Impact des outils numériques sur les conditions de travail

Classé dans la catégorie : Général

Plus que l’outil c'est son usage qui compte.

Depuis la fin des années 1990, les technologies de l’information et de la communication (TIC) se sont progressivement généralisées dans les entreprises. Ainsi, en 2013, 71,1% des salariés utilisaient déjà à un matériel informatique ou un réseau numérique dans son travail quotidien, soit une augmentation de 11,4 points depuis.

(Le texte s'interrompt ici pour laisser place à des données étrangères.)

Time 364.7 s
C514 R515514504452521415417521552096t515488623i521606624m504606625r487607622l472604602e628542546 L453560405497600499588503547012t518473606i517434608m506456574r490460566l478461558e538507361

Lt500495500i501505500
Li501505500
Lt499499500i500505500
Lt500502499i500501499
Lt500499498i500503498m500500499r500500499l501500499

Ambivalence des outils numériques

Cet essor a bien sûr modifié en profondeur nos façons de travailler si bien que leur impact sur les conditions de travail fait débat. En effet tandis que certains experts mettent en avant le surcroît d’autonomie et de communication permis par ces outils, d’autres estiment qu’ils renforcent l’exposition des travailleurs à plusieurs risques psychosociaux comme, par exemple, le travail dans l’urgence, la surcharge informationnelle, le débordement de la vie professionnelle sur la vie privée.

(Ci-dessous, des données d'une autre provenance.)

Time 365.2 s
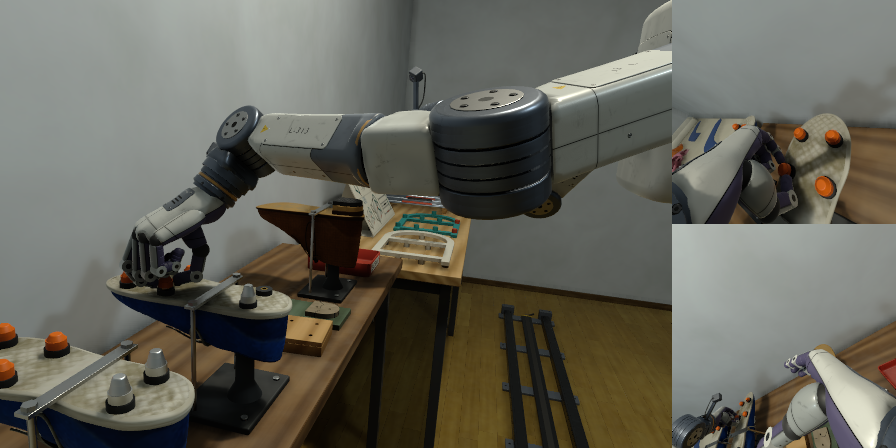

Afin d’éclairer ce débat, les experts de la Direction de l'animation de la recherche, des études et des statistiques (DARES) du Ministère du Travail s’est plongée dans les nombreuses données recueillies par l’enquête Conditions de travail de 2013. Leur analyse aboutit à distinguer les situations vécues par cinq grands types d’utilisateurs des outils numériques : “les utilisateurs non connectés, les utilisateurs mobiles, les utilisateurs connectés peu intensifs, les utilisateurs connectés modérés et les utilisateurs connectés intensifs”. Cette typologie souligne que l’impact sur les conditions de travail diffère sensiblement selon les matériels et selon l’usage qui en est fait.

Le cas des travailleurs mobiles

Le cas des utilisateurs mobiles est, à cet égard emblématique. En effet, ces derniers, très fortement équipés en outils numériques sont tout à la fois ceux qui bénéficient le plus de l’effet “autonomie” et les plus exposés aux risques qui y sont associés. Ainsi, ils ont “plus de marges de manœuvre pour la réalisation de leurs tâches et l’organisation de leur travail” et “sont moins soumis à l’application stricte de consignes que les autres”. En revanche, “ils apportent plus souvent du travail à la maison ou sont plus souvent contactés en dehors de leurs heures de travail. Ce débordement d’horaires s’accompagne d’un débordement cognitif, les utilisateurs mobiles déclarant deux fois plus souvent penser à leur travail quand ils n’y sont pas.”

Les outils numériques ne seraient donc ni bons ni mauvais par essence. “Les outils d’information et de communication s’insèrent dans des formes d’organisation du travail et des contextes spécifiques à l’entreprise. Selon la stratégie de l’entreprise, un même outil numérique peut être utilisé pour atteindre des objectifs différents, par exemple comme outil de contrôle de l’activité ou comme outil collaboratif. L’usage d’un outil numérique peut donc avoir des effets bénéfiques sur l’activité et sur les conditions de travail. Mais cet usage est susceptible d’accroître les risques professionnels dans d’autres contextes”, notent les auteurs.

L'évaluation des risques : une école du réel

Cette remarque ne constitue pas seulement un appel à dépasser l’opposition stérile entre technolâtres et technophobes. Elle a une portée plus vaste : dans l’évaluation des risques professionnels, il faut toujours se garder des jugements péremptoires, des a priori de toutes natures et des affirmations à caractère général et définitif. Ainsi, le recueil d’informations statistiques peut bien sûr éveiller l’attention et orienter l’action, mais il doit toujours être complété par une prise en compte fine de la situation spécifique de chaque entreprise et de chaque unité de travail. Évaluation et prévention des risques sont des écoles du réel.

Pour aller plus loin : “Quels liens entre les usages professionnels des outils numériques et les conditions de travail ?”, Dares Analyses n° 29, juin 2018.